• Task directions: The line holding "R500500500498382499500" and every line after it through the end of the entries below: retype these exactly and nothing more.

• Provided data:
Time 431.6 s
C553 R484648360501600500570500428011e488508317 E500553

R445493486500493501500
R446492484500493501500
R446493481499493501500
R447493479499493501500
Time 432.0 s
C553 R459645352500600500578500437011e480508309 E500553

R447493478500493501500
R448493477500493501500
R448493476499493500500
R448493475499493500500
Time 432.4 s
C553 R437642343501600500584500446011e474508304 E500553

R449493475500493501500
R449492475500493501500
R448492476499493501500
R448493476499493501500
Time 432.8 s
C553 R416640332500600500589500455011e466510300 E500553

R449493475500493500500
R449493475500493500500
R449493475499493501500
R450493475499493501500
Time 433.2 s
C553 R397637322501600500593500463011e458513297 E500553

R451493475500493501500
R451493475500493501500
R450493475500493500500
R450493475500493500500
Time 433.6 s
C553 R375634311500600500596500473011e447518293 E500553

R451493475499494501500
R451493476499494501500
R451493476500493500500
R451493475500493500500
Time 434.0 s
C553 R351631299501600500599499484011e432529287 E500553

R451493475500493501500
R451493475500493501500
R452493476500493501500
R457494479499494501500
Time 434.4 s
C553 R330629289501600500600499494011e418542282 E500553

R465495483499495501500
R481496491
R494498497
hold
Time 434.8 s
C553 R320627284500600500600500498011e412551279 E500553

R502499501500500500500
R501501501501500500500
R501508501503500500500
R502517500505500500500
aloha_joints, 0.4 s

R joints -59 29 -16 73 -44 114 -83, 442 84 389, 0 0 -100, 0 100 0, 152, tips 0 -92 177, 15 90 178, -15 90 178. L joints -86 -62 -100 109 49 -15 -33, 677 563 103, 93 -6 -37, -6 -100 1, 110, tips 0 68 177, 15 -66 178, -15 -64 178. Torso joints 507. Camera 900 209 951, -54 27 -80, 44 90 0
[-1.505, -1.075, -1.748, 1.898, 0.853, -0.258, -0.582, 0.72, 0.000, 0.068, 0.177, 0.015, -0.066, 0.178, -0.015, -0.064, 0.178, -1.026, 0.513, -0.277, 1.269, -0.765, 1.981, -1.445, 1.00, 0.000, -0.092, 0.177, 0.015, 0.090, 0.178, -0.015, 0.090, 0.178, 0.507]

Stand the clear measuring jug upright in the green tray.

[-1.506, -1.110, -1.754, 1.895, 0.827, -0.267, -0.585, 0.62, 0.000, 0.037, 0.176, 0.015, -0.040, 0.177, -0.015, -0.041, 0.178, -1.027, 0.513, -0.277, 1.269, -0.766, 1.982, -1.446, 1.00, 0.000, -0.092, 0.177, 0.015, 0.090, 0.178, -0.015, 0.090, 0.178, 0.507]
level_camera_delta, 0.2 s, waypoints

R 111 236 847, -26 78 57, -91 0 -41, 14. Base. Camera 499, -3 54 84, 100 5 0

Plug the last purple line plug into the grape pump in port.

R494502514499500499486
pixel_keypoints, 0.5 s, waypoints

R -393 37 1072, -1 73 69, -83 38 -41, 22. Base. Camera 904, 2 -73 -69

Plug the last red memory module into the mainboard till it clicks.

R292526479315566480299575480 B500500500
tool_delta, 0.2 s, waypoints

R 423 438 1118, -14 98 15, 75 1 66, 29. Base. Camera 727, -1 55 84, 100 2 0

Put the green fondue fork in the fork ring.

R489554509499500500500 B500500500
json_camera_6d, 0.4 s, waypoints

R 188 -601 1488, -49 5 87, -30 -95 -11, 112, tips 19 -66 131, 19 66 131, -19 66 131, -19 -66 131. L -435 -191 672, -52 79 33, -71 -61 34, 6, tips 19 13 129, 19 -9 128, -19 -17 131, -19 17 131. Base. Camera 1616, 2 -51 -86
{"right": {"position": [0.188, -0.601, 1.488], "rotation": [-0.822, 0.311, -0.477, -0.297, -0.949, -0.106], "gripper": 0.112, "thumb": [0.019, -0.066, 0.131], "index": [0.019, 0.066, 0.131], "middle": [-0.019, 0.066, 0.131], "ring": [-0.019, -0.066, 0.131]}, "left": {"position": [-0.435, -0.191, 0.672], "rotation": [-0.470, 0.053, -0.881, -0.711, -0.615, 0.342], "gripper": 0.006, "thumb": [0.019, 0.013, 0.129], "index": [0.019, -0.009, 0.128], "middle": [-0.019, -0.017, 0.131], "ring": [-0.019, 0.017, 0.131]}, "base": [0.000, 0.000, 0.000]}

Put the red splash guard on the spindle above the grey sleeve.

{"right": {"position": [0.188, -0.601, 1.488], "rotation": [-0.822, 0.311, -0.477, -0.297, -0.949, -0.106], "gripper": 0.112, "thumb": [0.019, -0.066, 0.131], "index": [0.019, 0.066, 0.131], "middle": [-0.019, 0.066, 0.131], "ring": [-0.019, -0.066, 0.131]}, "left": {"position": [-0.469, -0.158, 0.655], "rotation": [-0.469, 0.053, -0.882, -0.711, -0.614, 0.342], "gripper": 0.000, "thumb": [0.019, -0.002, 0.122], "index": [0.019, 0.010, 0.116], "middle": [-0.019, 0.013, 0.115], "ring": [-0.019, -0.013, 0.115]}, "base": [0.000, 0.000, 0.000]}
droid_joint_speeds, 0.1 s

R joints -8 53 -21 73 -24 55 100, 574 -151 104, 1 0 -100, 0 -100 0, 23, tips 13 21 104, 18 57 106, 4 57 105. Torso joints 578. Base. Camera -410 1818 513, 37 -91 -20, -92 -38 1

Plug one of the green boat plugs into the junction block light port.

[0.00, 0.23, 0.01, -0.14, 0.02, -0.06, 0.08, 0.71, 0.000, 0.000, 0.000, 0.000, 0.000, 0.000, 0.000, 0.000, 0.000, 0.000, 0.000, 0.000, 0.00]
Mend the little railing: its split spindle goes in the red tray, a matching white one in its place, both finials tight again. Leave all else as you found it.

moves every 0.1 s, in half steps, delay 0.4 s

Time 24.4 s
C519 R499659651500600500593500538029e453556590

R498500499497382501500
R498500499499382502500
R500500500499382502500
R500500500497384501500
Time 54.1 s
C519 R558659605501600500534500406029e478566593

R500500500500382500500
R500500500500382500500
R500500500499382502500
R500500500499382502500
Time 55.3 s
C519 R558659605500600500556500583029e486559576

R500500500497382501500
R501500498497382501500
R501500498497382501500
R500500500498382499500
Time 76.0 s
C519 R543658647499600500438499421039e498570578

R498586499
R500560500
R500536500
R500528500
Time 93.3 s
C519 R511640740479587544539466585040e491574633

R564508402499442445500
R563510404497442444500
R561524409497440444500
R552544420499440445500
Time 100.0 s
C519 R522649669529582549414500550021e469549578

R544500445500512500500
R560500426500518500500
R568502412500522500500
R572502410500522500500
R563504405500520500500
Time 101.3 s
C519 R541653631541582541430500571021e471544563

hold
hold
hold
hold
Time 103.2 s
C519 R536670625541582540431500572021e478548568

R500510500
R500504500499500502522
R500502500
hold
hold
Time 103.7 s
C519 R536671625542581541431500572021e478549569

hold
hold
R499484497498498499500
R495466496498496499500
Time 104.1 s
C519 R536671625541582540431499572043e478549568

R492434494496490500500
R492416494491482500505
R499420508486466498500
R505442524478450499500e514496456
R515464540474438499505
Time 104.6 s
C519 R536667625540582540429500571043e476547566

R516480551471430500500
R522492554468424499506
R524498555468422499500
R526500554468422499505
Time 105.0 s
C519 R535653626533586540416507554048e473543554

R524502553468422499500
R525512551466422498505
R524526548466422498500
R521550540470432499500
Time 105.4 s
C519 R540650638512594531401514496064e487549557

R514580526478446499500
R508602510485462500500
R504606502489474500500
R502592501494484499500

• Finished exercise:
R500500500498382499500
Time 76.0 s
C519 R543658647499600500438499421039e498570578

R498586499
R500560500
R500536500
R500528500
Time 93.3 s
C519 R511640740479587544539466585040e491574633

R564508402499442445500
R563510404497442444500
R561524409497440444500
R552544420499440445500
Time 100.0 s
C519 R522649669529582549414500550021e469549578

R544500445500512500500
R560500426500518500500
R568502412500522500500
R572502410500522500500
R563504405500520500500
Time 101.3 s
C519 R541653631541582541430500571021e471544563

hold
hold
hold
hold
Time 103.2 s
C519 R536670625541582540431500572021e478548568

R500510500
R500504500499500502522
R500502500
hold
hold
Time 103.7 s
C519 R536671625542581541431500572021e478549569

hold
hold
R499484497498498499500
R495466496498496499500
Time 104.1 s
C519 R536671625541582540431499572043e478549568

R492434494496490500500
R492416494491482500505
R499420508486466498500
R505442524478450499500e514496456
R515464540474438499505
Time 104.6 s
C519 R536667625540582540429500571043e476547566

R516480551471430500500
R522492554468424499506
R524498555468422499500
R526500554468422499505
Time 105.0 s
C519 R535653626533586540416507554048e473543554

R524502553468422499500
R525512551466422498505
R524526548466422498500
R521550540470432499500
Time 105.4 s
C519 R540650638512594531401514496064e487549557

R514580526478446499500
R508602510485462500500
R504606502489474500500
R502592501494484499500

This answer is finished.